Studio album by John Coltrane
- Released: January 1967
- Recorded: June 10 & 16, 1965 (2–3, 5–6) October 14, 1965 (#1, 4)
- Studios: Van Gelder (Englewood Cliffs) (2–3, 5, 6); Western (#1, 4);
- Genres: Avant-garde jazz; free jazz;
- Length: 34:15 (original LP) 69:33 (CD reissue)
- Label: Impulse! (A-9106)
- Producer: Bob Thiele

John Coltrane chronology
| Live at the Village Vanguard Again! (1966) | Kulu Sé Mama (1967) | Expression (1967) |

= Kulu Sé Mama =

 Kulu Sé Mama is a free jazz album by John Coltrane. Recorded during 1965, it was released in January 1967 as Impulse! A-9106 (AS-9106 for the stereo version), and was the last album released during Coltrane's lifetime.

==Background==
The tracks on Kulu Sé Mama were pieced together from three different recording sessions in 1965. The ballad "Welcome" was recorded by Coltrane's "classic quartet" on June 10 at Van Gelder Studio in Englewood Cliffs, New Jersey, in a session which also produced "Last Blues" (released in 1998 on Living Space) and "Untitled 90314" (released in 1978 on Feelin' Good and in 1998 on Living Space) as well as "Transition" and "Suite" (released in 1970 on Transition). "Welcome" was also reissued on the 1993 CD release of Transition. Coltrane explained that "Welcome" "is that feeling you have when you finally do reach an awareness, an understanding which you have earned through struggle. It is a feeling of peace. A welcome feeling of peace."

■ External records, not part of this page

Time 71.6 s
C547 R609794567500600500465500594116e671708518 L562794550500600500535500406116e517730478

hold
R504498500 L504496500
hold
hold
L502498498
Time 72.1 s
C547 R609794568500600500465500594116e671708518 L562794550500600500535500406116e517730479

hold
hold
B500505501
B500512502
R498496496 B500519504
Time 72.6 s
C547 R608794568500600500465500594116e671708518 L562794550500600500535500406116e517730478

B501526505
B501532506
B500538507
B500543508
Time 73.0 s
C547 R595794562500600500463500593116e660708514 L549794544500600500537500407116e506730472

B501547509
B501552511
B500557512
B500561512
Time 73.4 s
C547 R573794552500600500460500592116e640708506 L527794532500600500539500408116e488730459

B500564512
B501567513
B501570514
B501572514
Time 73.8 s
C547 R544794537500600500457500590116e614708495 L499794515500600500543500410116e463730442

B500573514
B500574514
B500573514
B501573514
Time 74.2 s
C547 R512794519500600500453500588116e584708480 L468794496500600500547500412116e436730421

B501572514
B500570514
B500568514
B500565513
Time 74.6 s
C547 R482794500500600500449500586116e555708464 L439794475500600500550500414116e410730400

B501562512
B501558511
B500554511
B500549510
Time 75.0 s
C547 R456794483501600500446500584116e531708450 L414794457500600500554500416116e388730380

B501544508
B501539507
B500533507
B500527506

On June 16, the quartet visited Van Gelder Studios for a recording session which yielded "Vigil" and the two versions of "Dusk Dawn" which appear as bonus tracks on the CD reissue of Kulu Sé Mama. (The longer version of "Dusk Dawn" was first released on Living Space.) The session also yielded the tracks "Untitled 90320" (released on Feelin' Good) and "Living Space" (released on Feelin' Good, Living Space, and, in a version with overdubbings arranged by Alice Coltrane, on Infinity). According to Coltrane, "Vigil" "implies watchfulness. Anyone trying to attain perfection is faced with various obstacles in life which tend to sidetrack him. Here, therefore, I mean watchfulness against elements that might be destructive - from within or without." He added: "I don't try to set standards of perfection of anyone else. I do feel everyone does try to reach his better self, his full potential, and what that consists of depends on each individual. Whatever that goal is, moving toward it does require vigilance."

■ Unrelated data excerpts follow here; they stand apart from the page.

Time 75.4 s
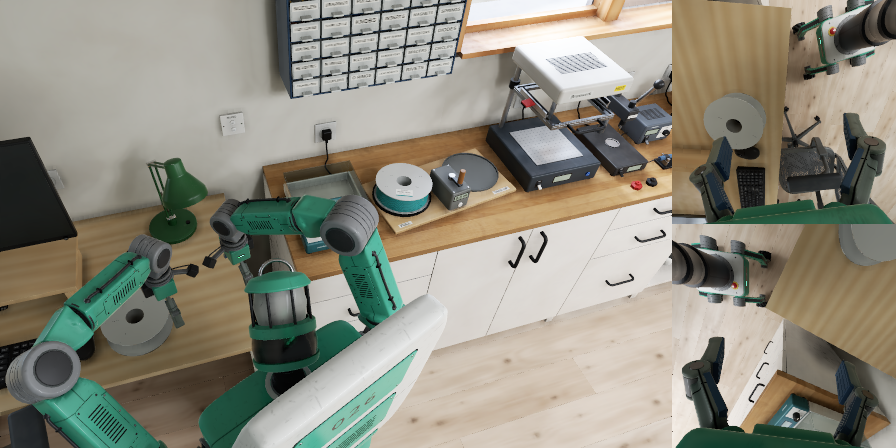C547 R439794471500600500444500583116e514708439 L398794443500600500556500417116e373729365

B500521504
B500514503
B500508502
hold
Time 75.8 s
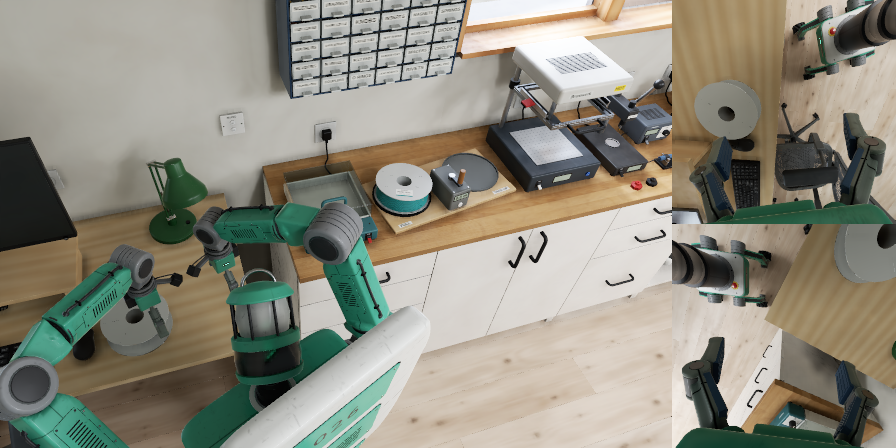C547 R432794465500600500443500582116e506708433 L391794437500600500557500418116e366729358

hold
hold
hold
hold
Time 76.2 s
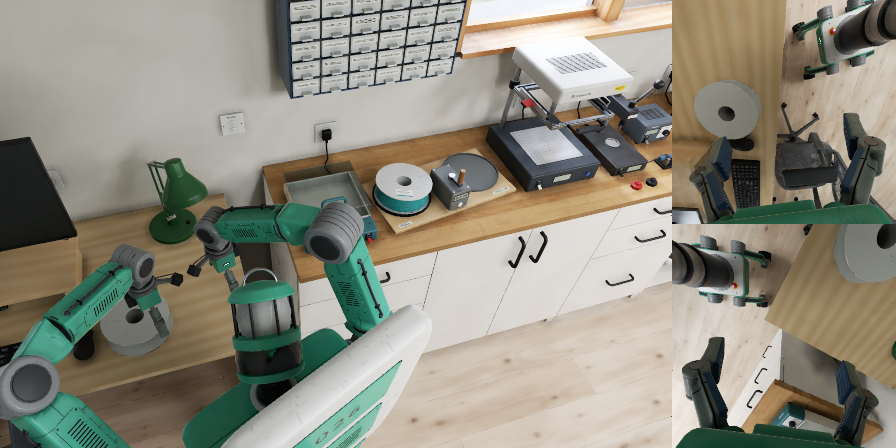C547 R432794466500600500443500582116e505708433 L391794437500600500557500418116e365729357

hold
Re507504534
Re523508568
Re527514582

During the summer and fall of 1965, Coltrane's music evolved at a rapid pace, and he recorded a series of albums (Ascension, New Thing at Newport, Sun Ship, First Meditations (for quartet), Live in Seattle, Om) between the end of June and October before re-entering the studio on October 14.

By the time of the October 14 session at Western Recorders in Los Angeles, scheduled during an eleven-day stint at the It Club, Coltrane had added tenor saxophonist Pharoah Sanders and multi-instrumentalist Donald Rafael Garrett (both of whom had appeared on Live in Seattle and Om), as well as drummer Frank Butler and vocalist and percussionist Juno Lewis. Together they recorded "Kulu Sé Mama (Juno Sé Mama)" and "Selflessness". The latter appeared as a bonus track on the CD reissue of Kulu Sé Mama, and had previously appeared on Selflessness: Featuring My Favorite Things, released in 1969. Both tracks were reissued in 1992 on the compilation The Major Works of John Coltrane.

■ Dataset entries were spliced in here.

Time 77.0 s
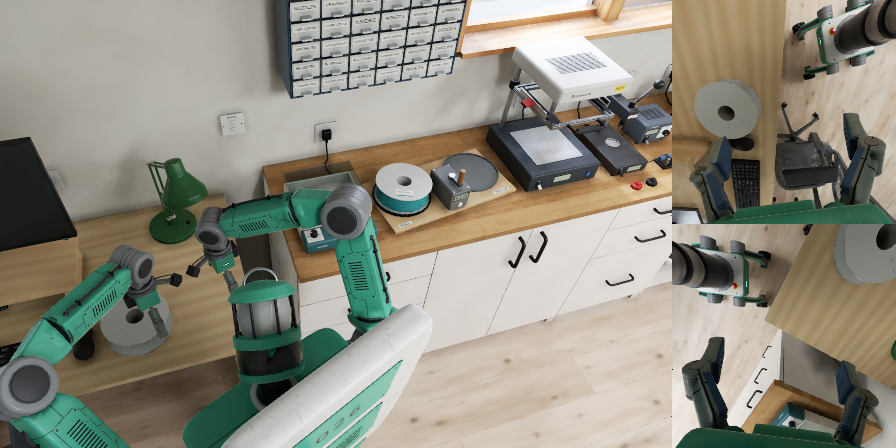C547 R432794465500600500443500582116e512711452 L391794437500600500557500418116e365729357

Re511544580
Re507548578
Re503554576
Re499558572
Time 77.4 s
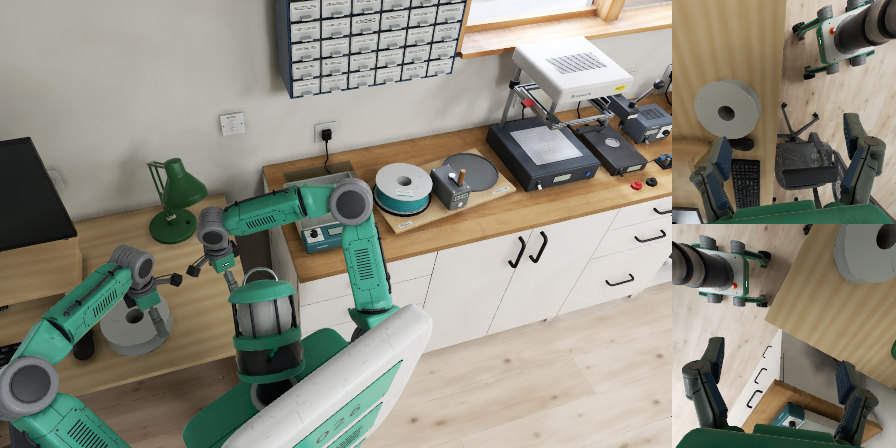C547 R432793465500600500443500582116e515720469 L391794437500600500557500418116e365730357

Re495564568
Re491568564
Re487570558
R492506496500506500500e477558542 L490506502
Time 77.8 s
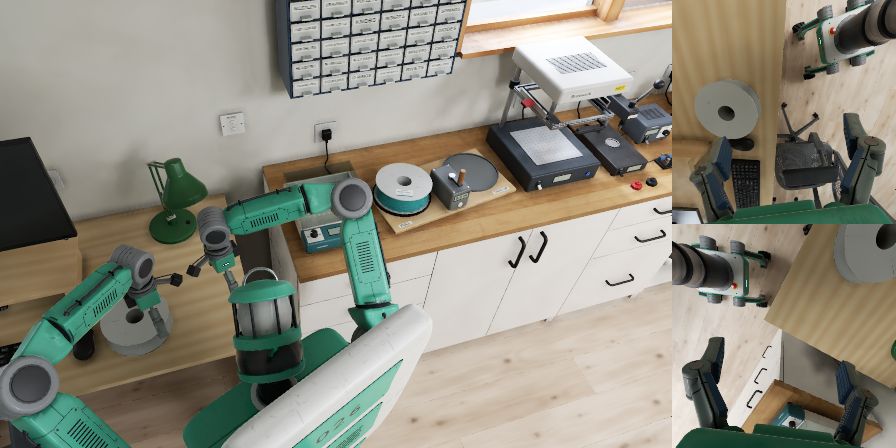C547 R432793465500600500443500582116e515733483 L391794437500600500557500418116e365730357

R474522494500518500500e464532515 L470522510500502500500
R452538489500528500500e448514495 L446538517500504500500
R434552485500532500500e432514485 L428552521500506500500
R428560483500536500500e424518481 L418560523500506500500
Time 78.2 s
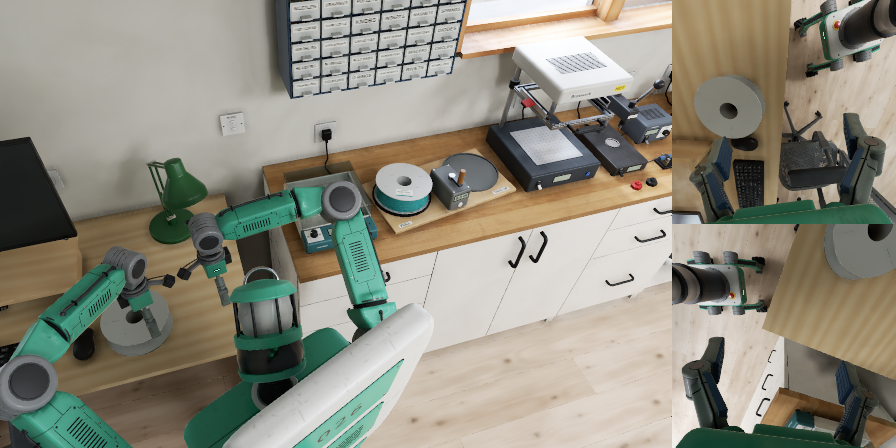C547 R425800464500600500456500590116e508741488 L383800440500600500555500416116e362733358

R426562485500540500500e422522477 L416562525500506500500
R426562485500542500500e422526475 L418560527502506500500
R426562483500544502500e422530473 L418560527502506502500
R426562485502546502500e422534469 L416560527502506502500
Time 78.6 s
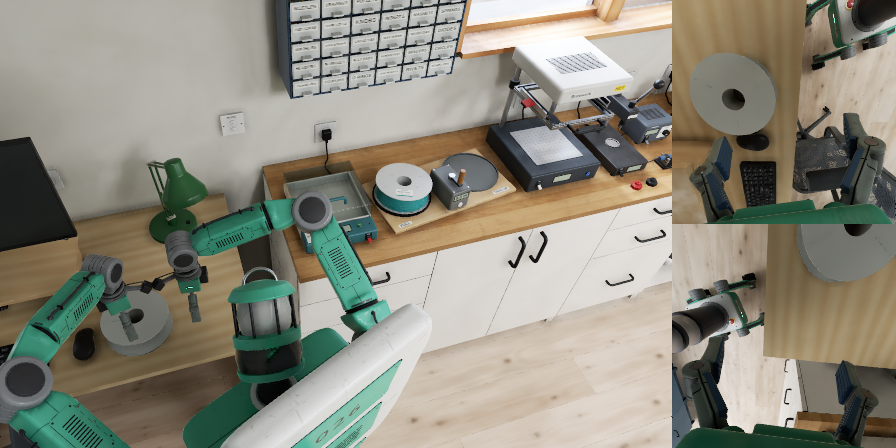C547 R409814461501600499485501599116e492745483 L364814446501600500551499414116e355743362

The track "Kulu Sé Mama (Juno Sé Mama)" was written by Juno Lewis, who had met Coltrane through a mutual friend four days prior to the recording session. Lewis (1931-2002) was a drummer, drum maker, singer, and composer based in Los Angeles. According to Jon Thurber of the Los Angeles Times, Lewis "showed Coltrane his long work, 'Kulu Se Mama,' a lengthy autobiographical poem that reflected his pride in his ancestors and strong sense of tradition... Coltrane invited Mr. Lewis into a Los Angeles studio to join Coltrane's regular band" for the recording session. "Kulu Sé Mama (Juno Sé Mama)" marked Lewis' first appearance on a recording. He sang in "an Afro-Creole dialect he cites as Entobes" and played "Juolulu, water drums, the Dome Dahka, and... bells and a conch shell." Lewis also played percussion on "Selflessness".

==Reception==

Scott Yanow of AllMusic commented "Lewis' chanting and colorful percussion make this a unique if not essential entry in Coltrane's discography." All About Jazz reviewer Chris May referred to Kulu Sé Mama as "a vibrant and accessible album" and stated that if the title track "had been created in the 2000s, 'Kulu Se Mama' might be labeled groove or even jam band music." May also wrote: "Kulu Sé Mama is essential listening for anyone interested in the immediate pre-history of astral jazz."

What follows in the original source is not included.